The dress was softer than she had expected when she’d first tried it on, the silk cool against her skin. It fell cleanly from her shoulders, dipped low at the back, and gathered at the small of her spine in a neat bow no bigger than her palm. She turned slightly, studying the line of it, the way the fabric skimmed her hips. Twenty-three. The number felt both ceremonial and faintly unreal.
From the open window she could hear the faint hum of conversation beginning below, the distant clink of glass. Her party. Viktor had insisted.
She reached back to touch the bow, uncertain whether it sat straight.
The door opened without haste.
She did not startle. She never did when it was him.
Viktor Lorne stepped inside and closed the door behind him with a quiet click. He had already changed. The dark suit fitted him precisely, shoulders broad beneath the fabric, cuffs immaculate. His head caught the light from the chandelier, the smooth curve of it deliberate rather than ageing. He paused just inside the room, as if taking her in fully before moving closer.

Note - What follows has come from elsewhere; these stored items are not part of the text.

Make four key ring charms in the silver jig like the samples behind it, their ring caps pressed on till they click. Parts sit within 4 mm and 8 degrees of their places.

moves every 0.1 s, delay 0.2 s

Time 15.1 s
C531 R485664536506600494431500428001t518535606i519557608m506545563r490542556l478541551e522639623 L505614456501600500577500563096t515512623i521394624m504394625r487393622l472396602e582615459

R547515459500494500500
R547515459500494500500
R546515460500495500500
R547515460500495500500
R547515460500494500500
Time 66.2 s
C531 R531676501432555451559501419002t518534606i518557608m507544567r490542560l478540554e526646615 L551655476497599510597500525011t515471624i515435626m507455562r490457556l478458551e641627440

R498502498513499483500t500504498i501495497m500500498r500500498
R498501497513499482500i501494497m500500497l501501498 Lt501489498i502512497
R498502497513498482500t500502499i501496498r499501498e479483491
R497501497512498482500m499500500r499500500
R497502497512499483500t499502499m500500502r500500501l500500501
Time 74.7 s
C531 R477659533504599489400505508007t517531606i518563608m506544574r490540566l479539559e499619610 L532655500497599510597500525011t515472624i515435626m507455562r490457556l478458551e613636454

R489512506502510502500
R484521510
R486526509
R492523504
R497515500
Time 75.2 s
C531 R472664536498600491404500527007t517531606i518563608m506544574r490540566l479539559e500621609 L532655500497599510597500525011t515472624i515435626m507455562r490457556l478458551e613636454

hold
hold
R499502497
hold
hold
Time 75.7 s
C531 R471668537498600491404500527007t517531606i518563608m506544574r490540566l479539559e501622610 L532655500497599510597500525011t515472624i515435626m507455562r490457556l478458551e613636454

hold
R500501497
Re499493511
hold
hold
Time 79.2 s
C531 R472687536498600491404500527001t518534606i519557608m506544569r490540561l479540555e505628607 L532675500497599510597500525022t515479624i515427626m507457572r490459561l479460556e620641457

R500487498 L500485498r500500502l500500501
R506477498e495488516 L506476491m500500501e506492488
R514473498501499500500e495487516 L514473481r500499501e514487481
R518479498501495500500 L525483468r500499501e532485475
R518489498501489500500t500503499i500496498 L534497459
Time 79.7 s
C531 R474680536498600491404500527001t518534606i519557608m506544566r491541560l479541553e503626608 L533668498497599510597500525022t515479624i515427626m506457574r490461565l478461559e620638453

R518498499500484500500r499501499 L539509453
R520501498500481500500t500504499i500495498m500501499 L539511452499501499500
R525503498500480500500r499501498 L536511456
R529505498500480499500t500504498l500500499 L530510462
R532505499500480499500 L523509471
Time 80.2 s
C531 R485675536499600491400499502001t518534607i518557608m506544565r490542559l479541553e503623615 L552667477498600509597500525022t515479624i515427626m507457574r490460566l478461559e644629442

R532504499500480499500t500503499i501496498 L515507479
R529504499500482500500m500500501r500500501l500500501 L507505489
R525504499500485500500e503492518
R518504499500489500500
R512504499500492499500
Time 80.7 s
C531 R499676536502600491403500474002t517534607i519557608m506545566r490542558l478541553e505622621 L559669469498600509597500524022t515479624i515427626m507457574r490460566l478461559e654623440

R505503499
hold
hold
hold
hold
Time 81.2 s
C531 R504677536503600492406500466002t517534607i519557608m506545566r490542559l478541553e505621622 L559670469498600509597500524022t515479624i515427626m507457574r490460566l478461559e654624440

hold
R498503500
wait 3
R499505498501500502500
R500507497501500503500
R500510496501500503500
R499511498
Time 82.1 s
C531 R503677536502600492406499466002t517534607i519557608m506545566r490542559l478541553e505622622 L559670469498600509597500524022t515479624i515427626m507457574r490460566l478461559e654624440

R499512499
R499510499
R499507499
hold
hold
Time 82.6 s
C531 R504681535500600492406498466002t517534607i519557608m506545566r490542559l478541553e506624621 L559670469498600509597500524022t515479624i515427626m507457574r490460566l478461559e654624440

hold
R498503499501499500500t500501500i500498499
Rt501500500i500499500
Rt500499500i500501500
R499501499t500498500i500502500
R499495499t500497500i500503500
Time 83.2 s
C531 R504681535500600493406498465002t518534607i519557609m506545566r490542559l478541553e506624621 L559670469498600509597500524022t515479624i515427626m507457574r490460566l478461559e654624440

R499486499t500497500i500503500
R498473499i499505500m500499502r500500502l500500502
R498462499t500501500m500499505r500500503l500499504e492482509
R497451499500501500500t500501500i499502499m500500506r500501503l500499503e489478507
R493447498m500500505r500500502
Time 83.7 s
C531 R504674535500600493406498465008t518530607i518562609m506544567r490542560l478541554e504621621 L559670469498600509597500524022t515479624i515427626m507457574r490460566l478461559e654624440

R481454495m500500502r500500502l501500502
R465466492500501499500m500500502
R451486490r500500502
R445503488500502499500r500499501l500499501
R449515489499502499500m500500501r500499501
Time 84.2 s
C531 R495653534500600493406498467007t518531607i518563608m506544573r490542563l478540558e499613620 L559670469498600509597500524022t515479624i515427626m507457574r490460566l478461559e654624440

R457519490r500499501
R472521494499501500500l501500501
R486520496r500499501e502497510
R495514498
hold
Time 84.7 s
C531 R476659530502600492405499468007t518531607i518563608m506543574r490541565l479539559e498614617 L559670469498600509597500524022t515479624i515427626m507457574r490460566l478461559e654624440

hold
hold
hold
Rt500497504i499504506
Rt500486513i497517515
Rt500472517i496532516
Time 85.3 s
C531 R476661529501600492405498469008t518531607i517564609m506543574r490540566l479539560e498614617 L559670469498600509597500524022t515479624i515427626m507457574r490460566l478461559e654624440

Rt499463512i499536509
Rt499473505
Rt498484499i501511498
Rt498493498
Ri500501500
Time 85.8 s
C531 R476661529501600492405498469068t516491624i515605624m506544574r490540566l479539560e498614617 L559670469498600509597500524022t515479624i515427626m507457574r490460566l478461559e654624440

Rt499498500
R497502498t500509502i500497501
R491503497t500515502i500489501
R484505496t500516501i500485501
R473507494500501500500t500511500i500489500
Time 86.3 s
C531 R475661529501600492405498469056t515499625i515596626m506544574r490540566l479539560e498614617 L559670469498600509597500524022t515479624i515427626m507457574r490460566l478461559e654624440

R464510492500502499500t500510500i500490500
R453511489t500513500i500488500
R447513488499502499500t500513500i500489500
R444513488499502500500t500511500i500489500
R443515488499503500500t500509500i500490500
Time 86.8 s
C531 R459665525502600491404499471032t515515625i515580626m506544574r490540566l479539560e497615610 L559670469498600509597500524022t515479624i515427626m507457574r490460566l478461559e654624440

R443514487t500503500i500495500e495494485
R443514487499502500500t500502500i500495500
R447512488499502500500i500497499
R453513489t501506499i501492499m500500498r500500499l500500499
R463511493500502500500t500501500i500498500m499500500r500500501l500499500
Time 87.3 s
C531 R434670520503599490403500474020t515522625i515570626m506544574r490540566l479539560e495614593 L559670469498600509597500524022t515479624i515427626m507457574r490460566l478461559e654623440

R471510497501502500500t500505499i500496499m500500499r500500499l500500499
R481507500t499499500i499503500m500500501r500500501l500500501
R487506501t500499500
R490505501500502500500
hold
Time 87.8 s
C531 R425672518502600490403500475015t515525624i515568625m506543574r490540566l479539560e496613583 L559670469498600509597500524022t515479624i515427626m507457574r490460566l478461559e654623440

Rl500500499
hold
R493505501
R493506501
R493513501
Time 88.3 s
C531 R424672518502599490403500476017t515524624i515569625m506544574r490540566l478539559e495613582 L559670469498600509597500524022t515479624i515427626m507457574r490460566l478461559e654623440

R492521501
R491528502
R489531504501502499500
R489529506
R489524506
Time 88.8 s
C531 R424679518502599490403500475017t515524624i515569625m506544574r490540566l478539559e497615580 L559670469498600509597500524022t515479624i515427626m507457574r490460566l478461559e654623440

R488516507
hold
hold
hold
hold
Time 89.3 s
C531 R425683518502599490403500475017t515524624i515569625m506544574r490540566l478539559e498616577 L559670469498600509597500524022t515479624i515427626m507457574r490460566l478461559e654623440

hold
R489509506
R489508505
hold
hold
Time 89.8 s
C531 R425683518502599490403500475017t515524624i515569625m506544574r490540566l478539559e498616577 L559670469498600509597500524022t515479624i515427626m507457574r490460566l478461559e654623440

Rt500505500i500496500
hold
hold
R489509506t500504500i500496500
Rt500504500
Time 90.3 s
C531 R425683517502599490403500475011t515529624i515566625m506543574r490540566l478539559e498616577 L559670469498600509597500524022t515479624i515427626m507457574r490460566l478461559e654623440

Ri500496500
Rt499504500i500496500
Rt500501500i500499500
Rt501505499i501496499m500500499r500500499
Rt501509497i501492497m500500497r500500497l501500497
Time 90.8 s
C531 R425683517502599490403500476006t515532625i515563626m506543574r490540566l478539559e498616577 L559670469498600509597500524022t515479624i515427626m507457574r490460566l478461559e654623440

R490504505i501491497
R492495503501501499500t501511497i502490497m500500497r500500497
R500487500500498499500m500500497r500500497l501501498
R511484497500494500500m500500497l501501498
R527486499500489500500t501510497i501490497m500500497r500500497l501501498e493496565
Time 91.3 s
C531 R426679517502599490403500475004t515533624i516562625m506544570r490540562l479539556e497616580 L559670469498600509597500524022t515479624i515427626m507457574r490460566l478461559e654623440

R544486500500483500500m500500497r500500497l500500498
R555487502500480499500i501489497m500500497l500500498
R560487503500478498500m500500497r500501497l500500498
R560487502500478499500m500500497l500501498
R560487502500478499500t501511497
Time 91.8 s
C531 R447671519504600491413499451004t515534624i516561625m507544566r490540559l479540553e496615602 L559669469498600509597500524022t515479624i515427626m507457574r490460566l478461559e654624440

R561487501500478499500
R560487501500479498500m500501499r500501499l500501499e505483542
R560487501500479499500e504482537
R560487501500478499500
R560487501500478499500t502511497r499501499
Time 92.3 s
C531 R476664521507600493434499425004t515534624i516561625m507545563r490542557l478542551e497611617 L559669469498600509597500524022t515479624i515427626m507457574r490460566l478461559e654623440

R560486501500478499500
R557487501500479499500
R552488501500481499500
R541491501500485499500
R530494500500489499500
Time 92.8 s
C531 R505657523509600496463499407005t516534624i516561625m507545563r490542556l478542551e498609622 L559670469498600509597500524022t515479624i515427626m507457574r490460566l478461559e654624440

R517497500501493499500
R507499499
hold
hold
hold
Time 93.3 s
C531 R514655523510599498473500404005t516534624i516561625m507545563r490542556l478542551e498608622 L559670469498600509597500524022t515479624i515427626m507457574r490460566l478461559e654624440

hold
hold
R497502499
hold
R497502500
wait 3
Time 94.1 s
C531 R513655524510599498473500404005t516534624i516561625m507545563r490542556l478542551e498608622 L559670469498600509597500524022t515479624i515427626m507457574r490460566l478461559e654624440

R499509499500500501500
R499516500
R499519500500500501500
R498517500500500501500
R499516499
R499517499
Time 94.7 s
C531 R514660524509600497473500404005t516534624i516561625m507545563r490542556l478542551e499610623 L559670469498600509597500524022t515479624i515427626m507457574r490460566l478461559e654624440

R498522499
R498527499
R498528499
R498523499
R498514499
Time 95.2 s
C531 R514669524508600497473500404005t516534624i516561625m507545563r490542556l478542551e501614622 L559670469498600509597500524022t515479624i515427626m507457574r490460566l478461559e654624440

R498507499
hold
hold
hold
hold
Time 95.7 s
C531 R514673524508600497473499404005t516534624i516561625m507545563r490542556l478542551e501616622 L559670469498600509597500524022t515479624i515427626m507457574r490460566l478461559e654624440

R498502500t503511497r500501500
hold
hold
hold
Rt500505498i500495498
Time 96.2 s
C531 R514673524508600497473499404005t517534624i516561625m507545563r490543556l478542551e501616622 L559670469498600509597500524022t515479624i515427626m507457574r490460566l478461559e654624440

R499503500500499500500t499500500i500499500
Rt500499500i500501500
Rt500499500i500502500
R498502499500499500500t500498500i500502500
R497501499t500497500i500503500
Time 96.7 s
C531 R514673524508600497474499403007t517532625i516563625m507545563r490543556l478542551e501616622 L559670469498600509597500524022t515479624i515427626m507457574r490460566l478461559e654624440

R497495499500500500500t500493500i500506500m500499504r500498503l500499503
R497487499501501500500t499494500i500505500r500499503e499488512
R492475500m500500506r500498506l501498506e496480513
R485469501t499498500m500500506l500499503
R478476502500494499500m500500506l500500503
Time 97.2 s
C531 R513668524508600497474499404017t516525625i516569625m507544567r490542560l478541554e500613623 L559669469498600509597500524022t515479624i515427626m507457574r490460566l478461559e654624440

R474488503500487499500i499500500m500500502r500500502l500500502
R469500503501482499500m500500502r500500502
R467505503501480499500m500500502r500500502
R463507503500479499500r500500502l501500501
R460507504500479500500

“You’re early,” she said, though she was smiling.
“I don’t like to keep my wife waiting,” he replied.
He crossed to her, unhurried. In the mirror she watched him approach, the reflection doubling the moment: her, pale silk and bare skin; him, dark wool and solidity. He stopped behind her and reached for the bow.
“It’s crooked,” he murmured.
“It is not.”
“It is.”
His fingers were careful, precise. He adjusted the ribbon with the concentration he gave to everything he touched. The brush of his knuckles against her lower back made her inhale, just slightly. His hand did not withdraw at once. It settled there instead, broad and warm against the small of her spine.
She met his eyes in the mirror.
He stood close enough that she could feel the heat of him through the thin silk. His hand curved, possessive without force, anchoring her. The gesture was so familiar it barely registered as deliberate anymore. It was simply how he stood with her, how he claimed the space they occupied.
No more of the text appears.